Generational
Career & Income

RSUs, Bonuses, and Irregular Income for Upwardly Mobile Professionals

How to plan when your W-2 tells only part of the story.

By Generational Editorial Team11 min readLast updated April 28, 2026
Advertisement

Key takeaways

  • Base salary should cover core living costs whenever possible.
  • Windfalls fund taxes, diversification, and lump-sum goals.
  • Selling decisions involve tax, concentration, and timeline tradeoffs.
  • Create a repeatable plan before each vest or bonus cycle.
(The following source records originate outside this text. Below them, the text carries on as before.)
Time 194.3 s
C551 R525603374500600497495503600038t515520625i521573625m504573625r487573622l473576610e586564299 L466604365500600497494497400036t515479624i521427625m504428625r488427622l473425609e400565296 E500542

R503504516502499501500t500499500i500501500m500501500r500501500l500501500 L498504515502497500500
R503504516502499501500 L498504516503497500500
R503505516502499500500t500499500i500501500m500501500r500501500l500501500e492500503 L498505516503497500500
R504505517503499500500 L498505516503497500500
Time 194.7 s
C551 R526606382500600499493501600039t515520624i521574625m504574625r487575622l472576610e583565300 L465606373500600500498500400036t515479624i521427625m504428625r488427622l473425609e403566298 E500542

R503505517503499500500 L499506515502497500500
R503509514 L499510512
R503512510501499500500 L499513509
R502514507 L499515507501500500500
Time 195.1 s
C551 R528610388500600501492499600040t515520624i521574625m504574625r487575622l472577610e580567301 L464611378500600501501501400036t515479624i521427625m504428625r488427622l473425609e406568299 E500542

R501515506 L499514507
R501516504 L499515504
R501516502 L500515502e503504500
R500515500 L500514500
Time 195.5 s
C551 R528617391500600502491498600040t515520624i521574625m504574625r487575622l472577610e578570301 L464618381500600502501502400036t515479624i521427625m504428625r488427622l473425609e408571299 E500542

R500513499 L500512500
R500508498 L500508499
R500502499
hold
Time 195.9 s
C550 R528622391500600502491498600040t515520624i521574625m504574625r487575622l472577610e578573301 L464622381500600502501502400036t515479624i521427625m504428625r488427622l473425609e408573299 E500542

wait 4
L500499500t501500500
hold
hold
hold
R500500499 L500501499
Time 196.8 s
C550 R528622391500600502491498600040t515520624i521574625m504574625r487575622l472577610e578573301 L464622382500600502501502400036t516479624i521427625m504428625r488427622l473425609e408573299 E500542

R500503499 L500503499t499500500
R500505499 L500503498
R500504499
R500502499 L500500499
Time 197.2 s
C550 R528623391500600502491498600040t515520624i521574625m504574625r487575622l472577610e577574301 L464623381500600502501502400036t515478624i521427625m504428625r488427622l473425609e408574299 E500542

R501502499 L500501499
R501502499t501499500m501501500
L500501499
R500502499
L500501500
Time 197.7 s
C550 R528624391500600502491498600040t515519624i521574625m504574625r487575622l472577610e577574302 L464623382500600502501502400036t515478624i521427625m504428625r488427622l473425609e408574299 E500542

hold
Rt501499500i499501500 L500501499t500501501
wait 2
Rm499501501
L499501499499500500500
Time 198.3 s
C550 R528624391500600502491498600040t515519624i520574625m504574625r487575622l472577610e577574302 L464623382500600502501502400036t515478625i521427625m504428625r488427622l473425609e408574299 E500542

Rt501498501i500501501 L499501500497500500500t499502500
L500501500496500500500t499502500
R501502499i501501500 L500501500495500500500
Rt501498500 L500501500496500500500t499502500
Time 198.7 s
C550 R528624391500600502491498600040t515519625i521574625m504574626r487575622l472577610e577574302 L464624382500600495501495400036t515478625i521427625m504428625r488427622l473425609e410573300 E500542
Separate steady from variable

Budget rent, food, insurance, debt, and required family support from base salary. Treat RSU vests and bonuses as variable income with a predefined allocation: taxes, retirement, debt payoff, long-term investing, and intentional splurges.

Advertisement

Set aside taxes proactively

Large vest events can spike tax liability. Withholding may not cover the full bill. Work with a CPA to estimate payments and avoid April surprises.

Manage concentration risk

Employer stock can grow quickly as a share of net worth. Diversification rules are personal and tax-sensitive. Document your approach and revisit when grants refresh or company outlook shifts.

Advertisement

Avoid lifestyle ratcheting every vest

It is tempting to upgrade living standards after each deposit. Anchor lifestyle to base pay and send a fixed percentage of variable pay to long-term goals automatically.

Coordinate with family obligations

Variable income can fund parent support or home savings without pausing retirement. Decide percentages in calm months, not in the excitement of a new grant.